Q: What do you think about the nursing shortage?
A: Now it’s not an issue of being able to recruit nursing students, it’s an issue of not having faculty to teach those students. For some reason the older nurses out there in the workforce are simply retiring and leaving the workforce altogether and not entering the academic arena.
Q: How are nurses viewed in the health care system?
A: Nursing has been historically a career for women. With the whole equal opportunity movement and women’s lib in the ‘70s, women decided ‘well nursing isn’t a career choice for me anymore because that is what women who came before me used to do. I am a free independent woman; I want to be a doctor.’ And that’s great, we need female doctors, but we really need people in nursing, whether they be men or women. I think nursing developed this stigma that it was less of a career. There needs to be a paradigm shift to show the general public and prospective nursing students that nurses aren’t less than doctors; Nurses are equal with them. Nurses are simply one player in the health care team. There’s the physician, the nurse, the pharmacist, the physical therapist, and we’re all on the same playing field and we all have the same goal to get the patient well and out of the hospital.
Q: Anything else you want to get off your chest about nursing?

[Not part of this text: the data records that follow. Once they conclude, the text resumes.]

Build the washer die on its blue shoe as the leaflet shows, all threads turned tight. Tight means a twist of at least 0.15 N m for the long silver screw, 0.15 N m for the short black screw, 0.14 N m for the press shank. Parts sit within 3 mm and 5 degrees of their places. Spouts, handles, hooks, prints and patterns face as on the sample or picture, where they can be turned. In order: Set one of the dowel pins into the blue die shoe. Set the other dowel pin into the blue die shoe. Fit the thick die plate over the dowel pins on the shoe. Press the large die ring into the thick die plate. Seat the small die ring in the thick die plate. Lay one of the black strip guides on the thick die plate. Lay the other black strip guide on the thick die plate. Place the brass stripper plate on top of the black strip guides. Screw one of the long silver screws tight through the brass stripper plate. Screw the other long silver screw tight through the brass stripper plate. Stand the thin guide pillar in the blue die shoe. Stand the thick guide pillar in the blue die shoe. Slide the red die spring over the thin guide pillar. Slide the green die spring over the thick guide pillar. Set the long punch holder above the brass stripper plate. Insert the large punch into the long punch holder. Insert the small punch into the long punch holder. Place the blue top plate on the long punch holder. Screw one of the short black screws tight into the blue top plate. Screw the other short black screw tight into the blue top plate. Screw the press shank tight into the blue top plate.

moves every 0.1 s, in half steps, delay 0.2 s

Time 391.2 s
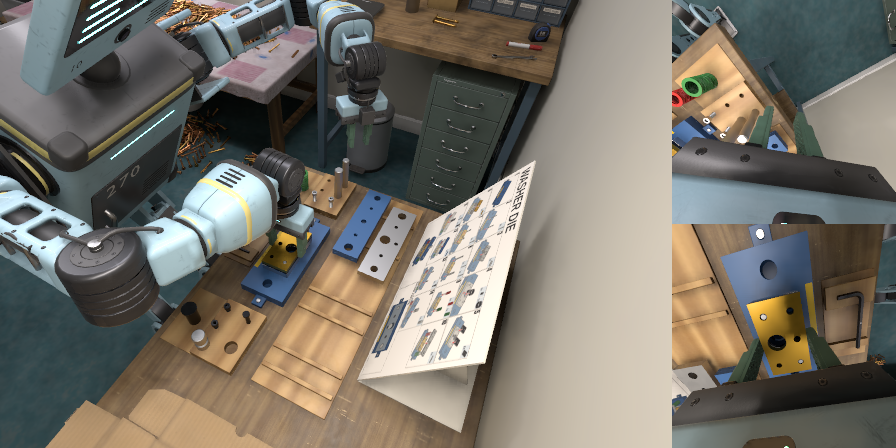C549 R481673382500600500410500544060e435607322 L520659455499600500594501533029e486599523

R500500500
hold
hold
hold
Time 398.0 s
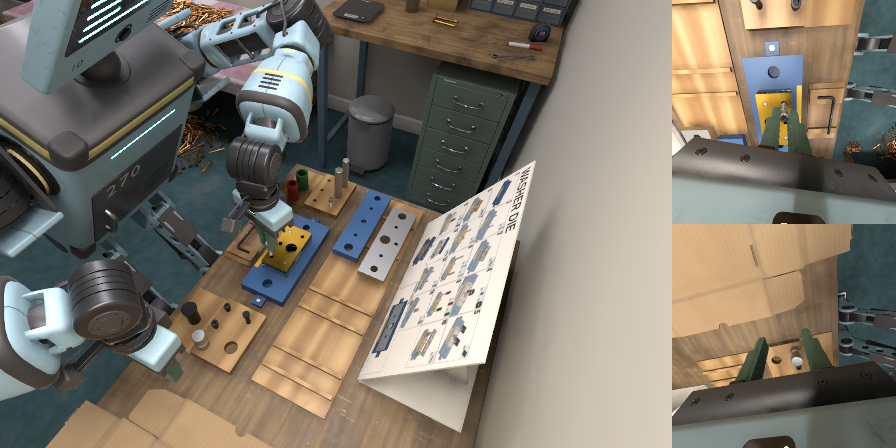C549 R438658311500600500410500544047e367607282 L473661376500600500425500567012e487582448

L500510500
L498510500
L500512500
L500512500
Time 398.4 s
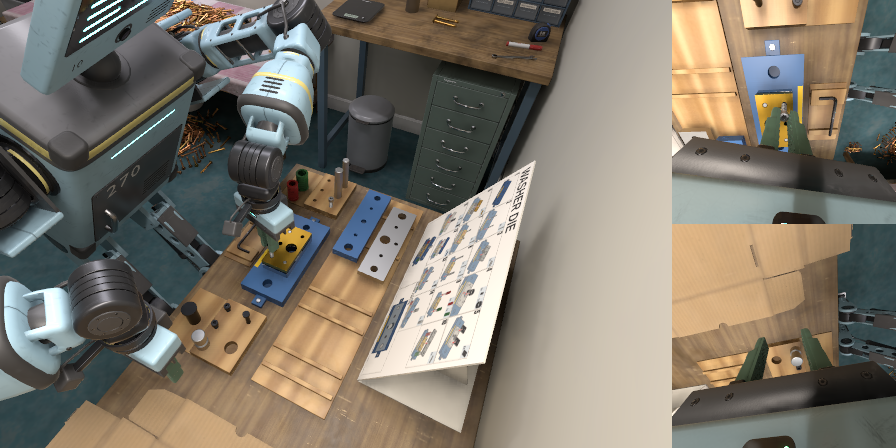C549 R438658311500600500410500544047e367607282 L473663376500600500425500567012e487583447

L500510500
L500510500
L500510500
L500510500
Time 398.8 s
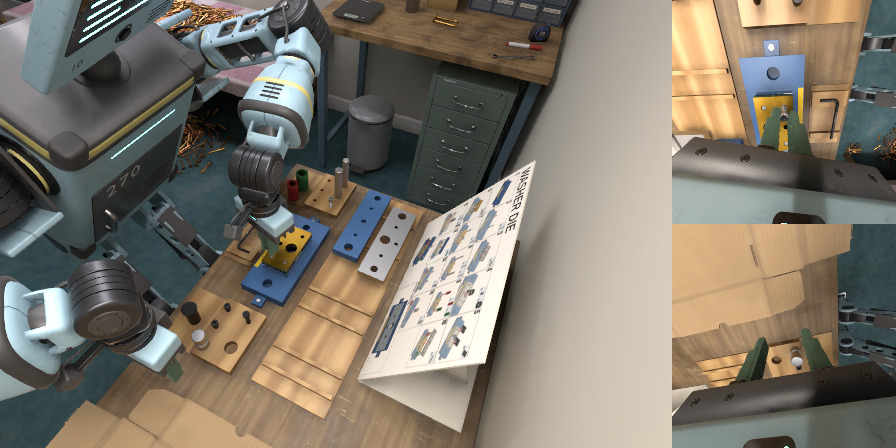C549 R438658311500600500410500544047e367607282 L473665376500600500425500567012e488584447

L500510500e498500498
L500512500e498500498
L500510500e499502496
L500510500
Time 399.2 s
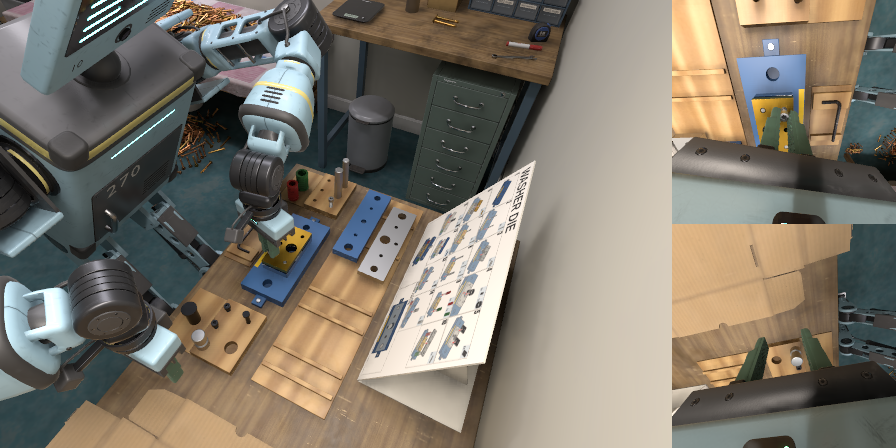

A: I’m going to get on my soapbox now. Medical TV shows portray nursing in a horrible light. Let’s take ER for instance. The scenes where you’re watching a trauma victim getting worked on, 90 percent of what the physicians are doing in that room would actually be done by nurses. The majority of the action that takes place in hospitals is done by nurses. Essentially in a trauma situation you have one or two physicians and eight nurses in the room. On TV you also have the nurse who to further her career has to become a doctor rather than go to nurse practitioner school. It’s not accurate, and it glamorizes the physician and leaves out nursing. I’ve always wanted to see a show about nurses that doesn’t involve them sleeping with doctors and actually shows them working with patients. I don’t see why that can’t be exciting.